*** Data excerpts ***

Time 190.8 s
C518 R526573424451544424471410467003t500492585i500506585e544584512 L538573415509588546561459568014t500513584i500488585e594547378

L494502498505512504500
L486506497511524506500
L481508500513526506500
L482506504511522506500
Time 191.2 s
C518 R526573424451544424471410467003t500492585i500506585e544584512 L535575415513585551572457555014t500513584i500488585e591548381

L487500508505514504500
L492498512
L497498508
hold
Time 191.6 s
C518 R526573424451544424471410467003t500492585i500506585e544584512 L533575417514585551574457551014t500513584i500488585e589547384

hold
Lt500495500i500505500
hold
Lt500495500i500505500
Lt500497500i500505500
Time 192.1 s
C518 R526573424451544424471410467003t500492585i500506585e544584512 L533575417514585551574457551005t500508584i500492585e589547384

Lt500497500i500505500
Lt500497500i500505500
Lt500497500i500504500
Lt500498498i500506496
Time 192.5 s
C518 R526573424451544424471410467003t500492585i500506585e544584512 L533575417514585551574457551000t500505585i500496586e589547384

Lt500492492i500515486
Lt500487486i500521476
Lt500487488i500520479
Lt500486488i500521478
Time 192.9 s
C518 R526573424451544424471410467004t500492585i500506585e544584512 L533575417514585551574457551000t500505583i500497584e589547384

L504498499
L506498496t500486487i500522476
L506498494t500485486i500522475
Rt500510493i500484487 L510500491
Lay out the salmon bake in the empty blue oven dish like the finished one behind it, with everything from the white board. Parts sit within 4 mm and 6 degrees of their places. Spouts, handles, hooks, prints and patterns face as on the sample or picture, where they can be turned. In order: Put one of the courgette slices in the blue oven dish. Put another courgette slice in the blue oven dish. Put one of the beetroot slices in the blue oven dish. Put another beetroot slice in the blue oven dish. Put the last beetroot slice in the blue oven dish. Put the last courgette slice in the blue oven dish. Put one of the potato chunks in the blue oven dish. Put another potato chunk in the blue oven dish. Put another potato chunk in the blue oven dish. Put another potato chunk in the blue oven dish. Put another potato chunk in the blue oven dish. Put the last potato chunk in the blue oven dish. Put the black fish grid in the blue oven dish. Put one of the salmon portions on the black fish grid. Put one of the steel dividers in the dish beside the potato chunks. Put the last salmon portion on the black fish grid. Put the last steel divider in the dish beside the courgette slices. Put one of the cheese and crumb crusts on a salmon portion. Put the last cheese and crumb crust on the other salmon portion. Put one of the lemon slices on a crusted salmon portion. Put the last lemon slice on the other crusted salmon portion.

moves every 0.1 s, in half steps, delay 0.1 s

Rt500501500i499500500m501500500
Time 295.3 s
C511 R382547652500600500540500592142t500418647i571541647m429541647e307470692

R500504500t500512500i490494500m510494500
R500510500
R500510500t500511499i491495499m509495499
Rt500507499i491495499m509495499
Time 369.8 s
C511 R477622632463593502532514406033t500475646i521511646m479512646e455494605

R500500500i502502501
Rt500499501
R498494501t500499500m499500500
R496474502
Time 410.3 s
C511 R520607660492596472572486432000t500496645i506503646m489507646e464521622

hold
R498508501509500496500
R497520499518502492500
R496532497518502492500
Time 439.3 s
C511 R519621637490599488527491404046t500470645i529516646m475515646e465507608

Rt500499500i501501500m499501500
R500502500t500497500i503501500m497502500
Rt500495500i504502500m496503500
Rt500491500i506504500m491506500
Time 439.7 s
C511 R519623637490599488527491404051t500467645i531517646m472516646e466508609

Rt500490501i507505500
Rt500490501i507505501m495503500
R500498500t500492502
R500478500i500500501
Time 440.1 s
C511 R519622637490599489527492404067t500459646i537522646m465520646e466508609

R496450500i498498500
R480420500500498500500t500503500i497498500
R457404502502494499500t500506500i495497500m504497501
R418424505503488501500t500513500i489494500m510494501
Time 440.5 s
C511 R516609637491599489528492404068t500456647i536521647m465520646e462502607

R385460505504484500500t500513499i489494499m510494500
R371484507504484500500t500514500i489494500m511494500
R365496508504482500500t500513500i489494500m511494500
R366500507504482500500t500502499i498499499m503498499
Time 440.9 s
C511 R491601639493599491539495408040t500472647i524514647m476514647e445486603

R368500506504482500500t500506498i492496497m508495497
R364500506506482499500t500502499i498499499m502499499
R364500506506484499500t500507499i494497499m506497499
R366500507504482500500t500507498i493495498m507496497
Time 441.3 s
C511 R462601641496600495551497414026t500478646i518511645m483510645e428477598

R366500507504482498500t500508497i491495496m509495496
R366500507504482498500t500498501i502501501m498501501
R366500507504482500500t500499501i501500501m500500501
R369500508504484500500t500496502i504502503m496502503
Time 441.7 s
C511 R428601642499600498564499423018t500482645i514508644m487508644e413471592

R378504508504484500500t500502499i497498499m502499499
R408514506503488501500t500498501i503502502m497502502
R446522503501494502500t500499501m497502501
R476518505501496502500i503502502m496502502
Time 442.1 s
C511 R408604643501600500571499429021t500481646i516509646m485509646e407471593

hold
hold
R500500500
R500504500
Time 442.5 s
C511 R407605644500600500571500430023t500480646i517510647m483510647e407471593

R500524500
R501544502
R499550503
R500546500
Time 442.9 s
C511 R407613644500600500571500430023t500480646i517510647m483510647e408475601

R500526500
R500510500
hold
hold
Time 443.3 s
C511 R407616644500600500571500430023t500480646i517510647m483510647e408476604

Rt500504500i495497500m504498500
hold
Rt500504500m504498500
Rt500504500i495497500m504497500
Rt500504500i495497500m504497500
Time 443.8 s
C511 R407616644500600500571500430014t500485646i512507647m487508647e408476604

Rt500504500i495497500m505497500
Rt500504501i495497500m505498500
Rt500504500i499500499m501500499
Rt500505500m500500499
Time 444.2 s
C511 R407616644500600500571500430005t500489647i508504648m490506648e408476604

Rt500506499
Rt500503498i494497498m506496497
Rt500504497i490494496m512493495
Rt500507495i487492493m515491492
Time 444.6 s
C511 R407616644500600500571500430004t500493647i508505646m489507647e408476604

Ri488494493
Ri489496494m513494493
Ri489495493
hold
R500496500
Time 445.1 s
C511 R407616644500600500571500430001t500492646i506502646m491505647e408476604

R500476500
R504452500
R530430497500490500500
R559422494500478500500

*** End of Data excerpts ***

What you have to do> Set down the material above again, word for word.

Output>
Time 190.8 s
C518 R526573424451544424471410467003t500492585i500506585e544584512 L538573415509588546561459568014t500513584i500488585e594547378

L494502498505512504500
L486506497511524506500
L481508500513526506500
L482506504511522506500
Time 191.2 s
C518 R526573424451544424471410467003t500492585i500506585e544584512 L535575415513585551572457555014t500513584i500488585e591548381

L487500508505514504500
L492498512
L497498508
hold
Time 191.6 s
C518 R526573424451544424471410467003t500492585i500506585e544584512 L533575417514585551574457551014t500513584i500488585e589547384

hold
Lt500495500i500505500
hold
Lt500495500i500505500
Lt500497500i500505500
Time 192.1 s
C518 R526573424451544424471410467003t500492585i500506585e544584512 L533575417514585551574457551005t500508584i500492585e589547384

Lt500497500i500505500
Lt500497500i500505500
Lt500497500i500504500
Lt500498498i500506496
Time 192.5 s
C518 R526573424451544424471410467003t500492585i500506585e544584512 L533575417514585551574457551000t500505585i500496586e589547384

Lt500492492i500515486
Lt500487486i500521476
Lt500487488i500520479
Lt500486488i500521478
Time 192.9 s
C518 R526573424451544424471410467004t500492585i500506585e544584512 L533575417514585551574457551000t500505583i500497584e589547384

L504498499
L506498496t500486487i500522476
L506498494t500485486i500522475
Rt500510493i500484487 L510500491
Lay out the salmon bake in the empty blue oven dish like the finished one behind it, with everything from the white board. Parts sit within 4 mm and 6 degrees of their places. Spouts, handles, hooks, prints and patterns face as on the sample or picture, where they can be turned. In order: Put one of the courgette slices in the blue oven dish. Put another courgette slice in the blue oven dish. Put one of the beetroot slices in the blue oven dish. Put another beetroot slice in the blue oven dish. Put the last beetroot slice in the blue oven dish. Put the last courgette slice in the blue oven dish. Put one of the potato chunks in the blue oven dish. Put another potato chunk in the blue oven dish. Put another potato chunk in the blue oven dish. Put another potato chunk in the blue oven dish. Put another potato chunk in the blue oven dish. Put the last potato chunk in the blue oven dish. Put the black fish grid in the blue oven dish. Put one of the salmon portions on the black fish grid. Put one of the steel dividers in the dish beside the potato chunks. Put the last salmon portion on the black fish grid. Put the last steel divider in the dish beside the courgette slices. Put one of the cheese and crumb crusts on a salmon portion. Put the last cheese and crumb crust on the other salmon portion. Put one of the lemon slices on a crusted salmon portion. Put the last lemon slice on the other crusted salmon portion.

moves every 0.1 s, in half steps, delay 0.1 s

Rt500501500i499500500m501500500
Time 295.3 s
C511 R382547652500600500540500592142t500418647i571541647m429541647e307470692

R500504500t500512500i490494500m510494500
R500510500
R500510500t500511499i491495499m509495499
Rt500507499i491495499m509495499
Time 369.8 s
C511 R477622632463593502532514406033t500475646i521511646m479512646e455494605

R500500500i502502501
Rt500499501
R498494501t500499500m499500500
R496474502
Time 410.3 s
C511 R520607660492596472572486432000t500496645i506503646m489507646e464521622

hold
R498508501509500496500
R497520499518502492500
R496532497518502492500
Time 439.3 s
C511 R519621637490599488527491404046t500470645i529516646m475515646e465507608

Rt500499500i501501500m499501500
R500502500t500497500i503501500m497502500
Rt500495500i504502500m496503500
Rt500491500i506504500m491506500
Time 439.7 s
C511 R519623637490599488527491404051t500467645i531517646m472516646e466508609

Rt500490501i507505500
Rt500490501i507505501m495503500
R500498500t500492502
R500478500i500500501
Time 440.1 s
C511 R519622637490599489527492404067t500459646i537522646m465520646e466508609

R496450500i498498500
R480420500500498500500t500503500i497498500
R457404502502494499500t500506500i495497500m504497501
R418424505503488501500t500513500i489494500m510494501
Time 440.5 s
C511 R516609637491599489528492404068t500456647i536521647m465520646e462502607

R385460505504484500500t500513499i489494499m510494500
R371484507504484500500t500514500i489494500m511494500
R365496508504482500500t500513500i489494500m511494500
R366500507504482500500t500502499i498499499m503498499
Time 440.9 s
C511 R491601639493599491539495408040t500472647i524514647m476514647e445486603

R368500506504482500500t500506498i492496497m508495497
R364500506506482499500t500502499i498499499m502499499
R364500506506484499500t500507499i494497499m506497499
R366500507504482500500t500507498i493495498m507496497
Time 441.3 s
C511 R462601641496600495551497414026t500478646i518511645m483510645e428477598

R366500507504482498500t500508497i491495496m509495496
R366500507504482498500t500498501i502501501m498501501
R366500507504482500500t500499501i501500501m500500501
R369500508504484500500t500496502i504502503m496502503
Time 441.7 s
C511 R428601642499600498564499423018t500482645i514508644m487508644e413471592

R378504508504484500500t500502499i497498499m502499499
R408514506503488501500t500498501i503502502m497502502
R446522503501494502500t500499501m497502501
R476518505501496502500i503502502m496502502
Time 442.1 s
C511 R408604643501600500571499429021t500481646i516509646m485509646e407471593

hold
hold
R500500500
R500504500
Time 442.5 s
C511 R407605644500600500571500430023t500480646i517510647m483510647e407471593

R500524500
R501544502
R499550503
R500546500
Time 442.9 s
C511 R407613644500600500571500430023t500480646i517510647m483510647e408475601

R500526500
R500510500
hold
hold
Time 443.3 s
C511 R407616644500600500571500430023t500480646i517510647m483510647e408476604

Rt500504500i495497500m504498500
hold
Rt500504500m504498500
Rt500504500i495497500m504497500
Rt500504500i495497500m504497500
Time 443.8 s
C511 R407616644500600500571500430014t500485646i512507647m487508647e408476604

Rt500504500i495497500m505497500
Rt500504501i495497500m505498500
Rt500504500i499500499m501500499
Rt500505500m500500499
Time 444.2 s
C511 R407616644500600500571500430005t500489647i508504648m490506648e408476604

Rt500506499
Rt500503498i494497498m506496497
Rt500504497i490494496m512493495
Rt500507495i487492493m515491492
Time 444.6 s
C511 R407616644500600500571500430004t500493647i508505646m489507647e408476604

Ri488494493
Ri489496494m513494493
Ri489495493
hold
R500496500
Time 445.1 s
C511 R407616644500600500571500430001t500492646i506502646m491505647e408476604

R500476500
R504452500
R530430497500490500500
R559422494500478500500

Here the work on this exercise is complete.